Orchestration is moving inside the model context. Claude Code’s dynamic workflows and the MACU paper’s manager-dispatches-DAG pattern both push the planning graph into a single model’s reasoning rather than a framework’s control flow. The harness provides the spawning primitive; the model provides the topology.
Verification and governance are moving outside. The OCL paper’s pre-execution policy layer, LangSmith’s LLM Gateway, and Harvey’s batched verifiers all sit outside the agent loop. Decision generation is moving inward; decision checking is moving outward.

This is the same split that happened in databases when query planners absorbed optimization logic but pushed constraints and access control to a separate layer. The middle — the hand-tuned execution plan — got squeezed out.

What breaks if you ignore this

The practical consequence: ‘write once, swap models’ was always aspirational, but it’s now actively misleading as a design goal. If a model-specific harness profile is worth 10–20 points on tau2-bench, then a generic harness is leaving that performance on the floor every day in production. Worse, the gap will grow as models develop more idiosyncratic strengths — Claude’s effort/thinking calibration, Gemini’s long-context behavior, Nemotron’s reasoning toggle.

The Channel Fracture paper is a warning shot from the other direction. Multi-agent orchestration frameworks have silent failure modes — scheduled agents that don’t actually write to shared memory — that only show up when the harness assumes a uniform execution model that the underlying agents don’t actually share. Generic abstractions hide real divergence.

Warning

If your evals run against one model and your production runs against another, your harness profile mismatch is probably a larger source of regression than any prompt change you’re tracking. Profile drift is the new prompt drift.

What to do differently

A few concrete shifts worth making now:

Treat the harness profile as a first-class artifact. Version it per model family. When you change models, expect to rewrite middleware, tool descriptions, and effort settings — not just the model string. Test the combination, not the model.
Decide where orchestration lives, explicitly. Either the model writes the plan (Claude Code dynamic workflows, Deep Agents style) or your framework does (LangGraph subgraphs). Hybrid systems where both try to plan are the ones that produce the most confusing traces. Harmonic’s experience suggests that when the model is strong enough, pushing structure into the model wins on iteration speed.
Move verification out of the loop. Batched LLM-as-judge, pre-execution policy gates, and gateway-level redaction are cheaper and more debuggable than mid-loop checks. The OCL and Harvey results both point to the same architecture: a fast inner loop and a separate, model-agnostic verification layer that doesn’t need to match the agent’s model.
Plan for model-authored harnesses. If you’re building tooling for agents that spawn subagents at runtime, your observability needs to handle a dynamic topology — the trace structure isn’t known until execution. SIR-style structured trace analysis and trace-as-primary-artifact tooling get more important, not less, as the graph stops being declarative.

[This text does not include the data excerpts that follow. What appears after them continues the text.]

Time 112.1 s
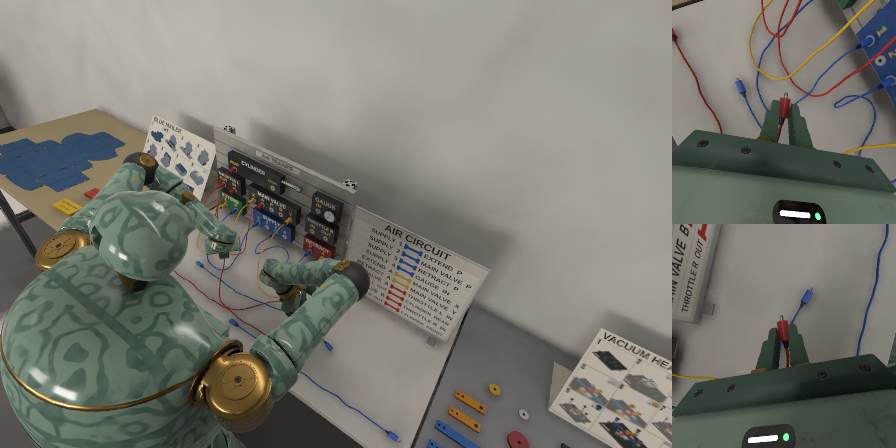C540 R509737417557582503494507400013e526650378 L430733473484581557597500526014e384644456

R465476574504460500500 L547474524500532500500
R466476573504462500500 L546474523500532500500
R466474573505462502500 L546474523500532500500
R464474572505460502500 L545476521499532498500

The portable, model-agnostic agent harness was a useful fiction for early prototyping. In production, the harness is becoming a tightly coupled assembly of model, profile, and verification layer — with the agent itself increasingly responsible for authoring its own execution plan inside that assembly. The engineering work is no longer about designing the perfect graph. It’s about designing the smallest harness that lets a specific model plan well, and the strongest external layer that catches it when it doesn’t.